E-mail OrderingHome           Exhibitions           MSVU Collection           Publications           Posters           Working Title           Resources
 


Publications


§ Browse/Order

§ Catalogue Excerpts



Home » Publications » Catalogue Excerpts » Bodies in Translation: Age and Creativity

Bodies in Translation: Age and Creativity

Karen Langlois

Artist Biography
Karen Langlois was born in 1955 in a small farming community in Ontario. After an unfortunate stint as a bank teller, she studied early childhood education and play therapy and spent twenty years working with children and families. She left that career to pursue studies at Toronto School of Art where she received the TSA Award for Creative Achievement.

Langlois’ art practice encompasses altered books and altered clothing, collage, drawing, printmaking, constructions, installation and participatory art. She particularly enjoys using reclaimed books and textiles to explore the impact of stories on the construction of identity.

Since moving to Port Medway, Nova Scotia ten years ago, Langlois has devoted much of her time to exploring ways to create participatory, inclusive community art spaces.

She has exhibited her work in group shows in Port Medway, Annapolis Royal and Toronto as well as a solo show at The Black Duck Gallery in Lunenburg, Nova Scotia.

Artist Statement
Old books and textiles are central to my art practice.

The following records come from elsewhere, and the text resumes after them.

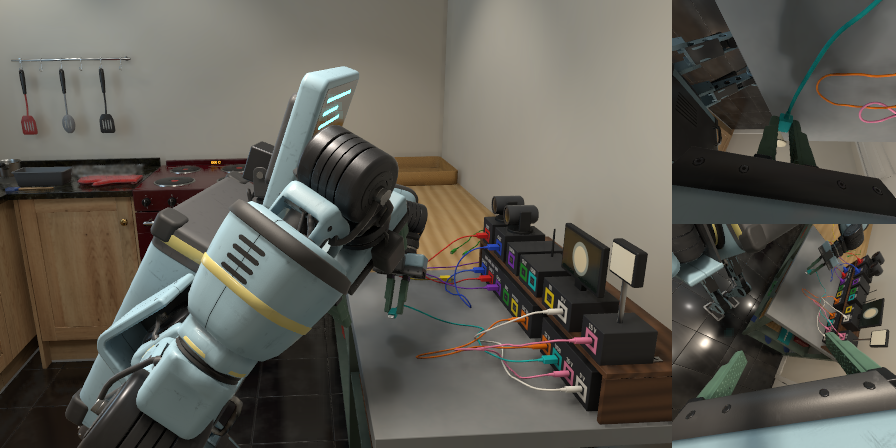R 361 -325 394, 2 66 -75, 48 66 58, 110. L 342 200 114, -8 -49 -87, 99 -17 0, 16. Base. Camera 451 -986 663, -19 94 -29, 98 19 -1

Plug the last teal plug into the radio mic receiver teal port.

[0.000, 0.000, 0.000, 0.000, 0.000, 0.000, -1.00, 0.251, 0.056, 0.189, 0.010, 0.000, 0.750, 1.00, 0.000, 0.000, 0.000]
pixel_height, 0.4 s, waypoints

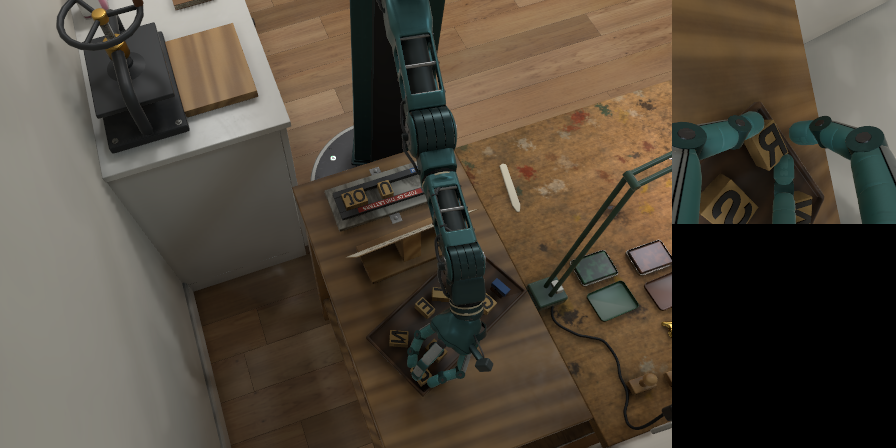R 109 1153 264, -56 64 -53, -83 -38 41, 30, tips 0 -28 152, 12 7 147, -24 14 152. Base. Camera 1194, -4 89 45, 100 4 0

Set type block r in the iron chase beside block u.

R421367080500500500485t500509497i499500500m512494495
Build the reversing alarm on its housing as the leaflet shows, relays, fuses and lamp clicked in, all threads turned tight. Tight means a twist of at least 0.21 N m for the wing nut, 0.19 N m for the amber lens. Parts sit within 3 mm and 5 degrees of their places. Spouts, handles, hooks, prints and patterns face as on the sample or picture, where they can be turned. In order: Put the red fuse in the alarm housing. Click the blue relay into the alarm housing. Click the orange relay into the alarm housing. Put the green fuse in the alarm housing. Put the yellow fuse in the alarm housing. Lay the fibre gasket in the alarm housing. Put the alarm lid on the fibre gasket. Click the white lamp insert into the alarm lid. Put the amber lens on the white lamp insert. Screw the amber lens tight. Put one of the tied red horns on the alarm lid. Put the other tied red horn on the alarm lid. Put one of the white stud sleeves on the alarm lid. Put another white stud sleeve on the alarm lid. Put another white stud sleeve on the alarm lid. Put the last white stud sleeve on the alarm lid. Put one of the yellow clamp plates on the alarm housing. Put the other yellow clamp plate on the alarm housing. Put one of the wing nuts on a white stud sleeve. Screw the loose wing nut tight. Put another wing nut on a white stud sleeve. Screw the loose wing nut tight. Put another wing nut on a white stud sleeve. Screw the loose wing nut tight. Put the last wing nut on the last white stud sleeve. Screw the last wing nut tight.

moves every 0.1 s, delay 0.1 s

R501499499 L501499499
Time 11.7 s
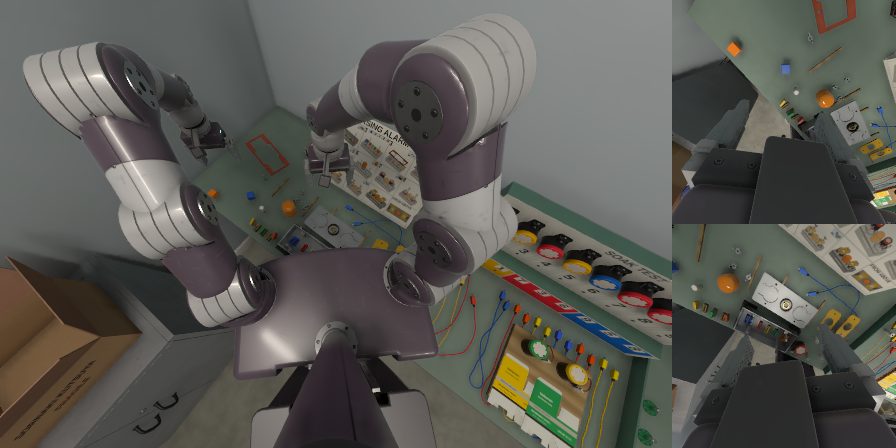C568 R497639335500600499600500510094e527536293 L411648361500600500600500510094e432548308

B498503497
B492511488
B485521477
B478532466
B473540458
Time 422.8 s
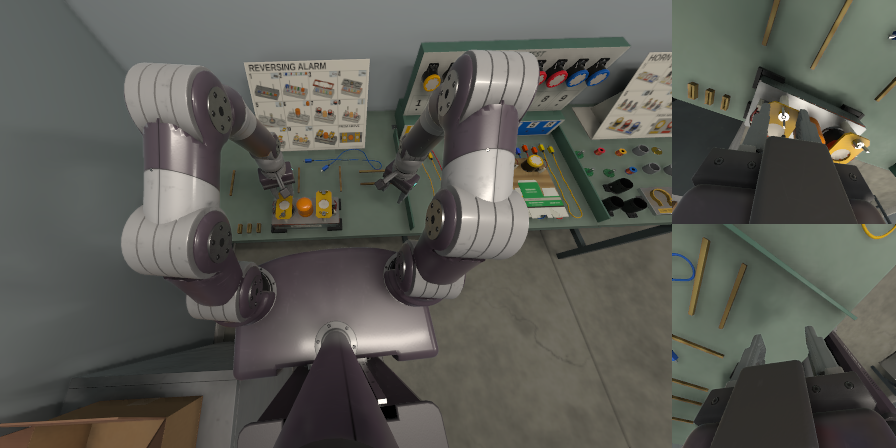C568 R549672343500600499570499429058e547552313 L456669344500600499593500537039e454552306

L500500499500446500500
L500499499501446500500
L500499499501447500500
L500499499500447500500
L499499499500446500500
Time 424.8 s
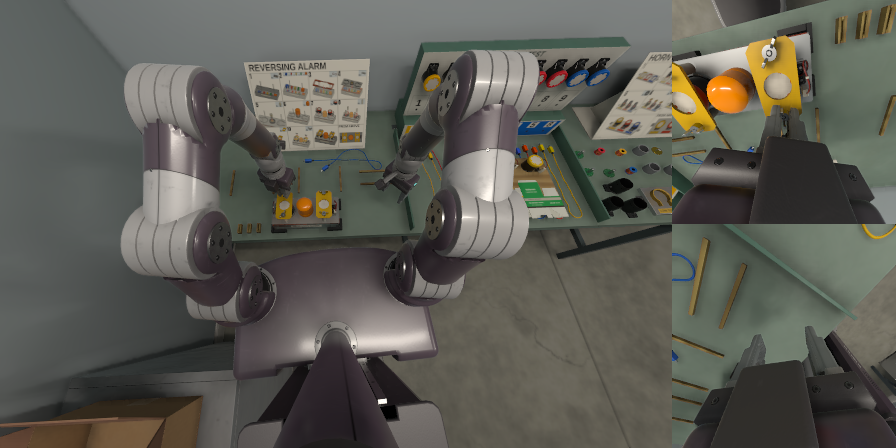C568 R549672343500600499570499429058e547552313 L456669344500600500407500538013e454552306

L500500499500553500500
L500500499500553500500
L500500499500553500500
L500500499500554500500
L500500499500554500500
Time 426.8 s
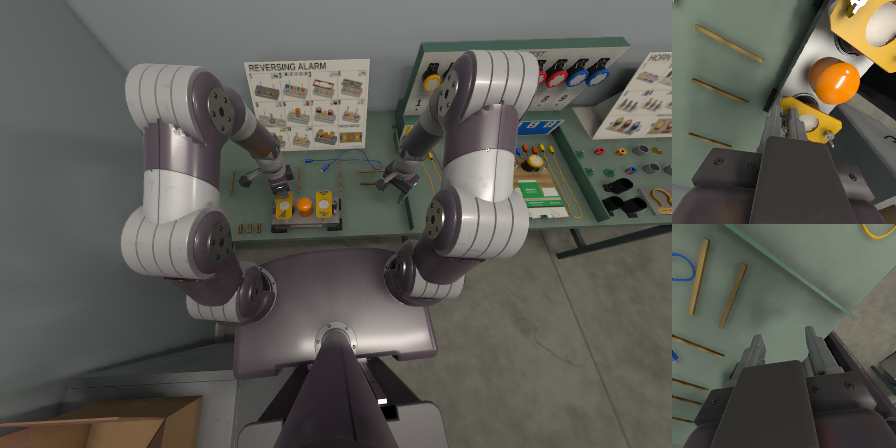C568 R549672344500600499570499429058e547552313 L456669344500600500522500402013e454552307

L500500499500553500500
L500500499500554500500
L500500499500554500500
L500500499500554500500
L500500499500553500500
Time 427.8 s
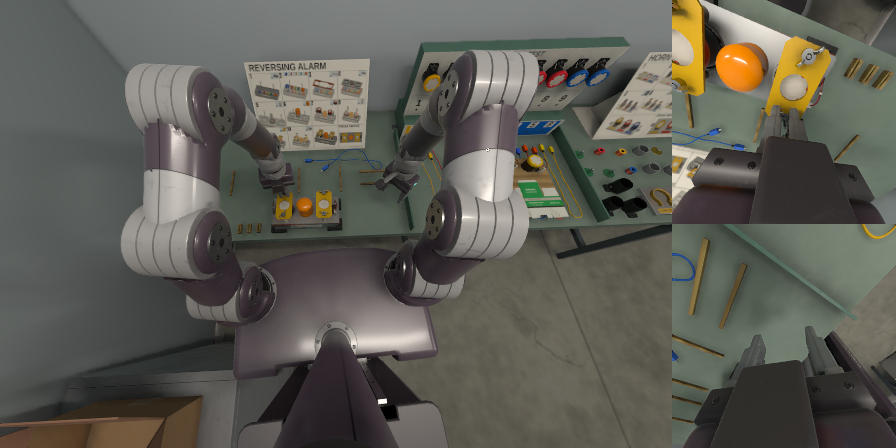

I am inspired by the marks left on them by the passage of time, as well as by the emotional associations they bring to my work.

A Story is an altered book created from a 1926 novel about a young woman who was adopted as an infant and is searching for the truth about her birth. She eventually finds her biological family as well as her future husband. The book ends, predictably, with her wedding. Her search for identity is over and her future is determined.

In my youth I believed that by the time I reached my mid-20s I would know, like the heroine in this story, who I was and where I was going. I believed that my life would be linear like a novel and that memories were constant. As I’ve grown older I have found that memory is fluid and that identity is continually recreated.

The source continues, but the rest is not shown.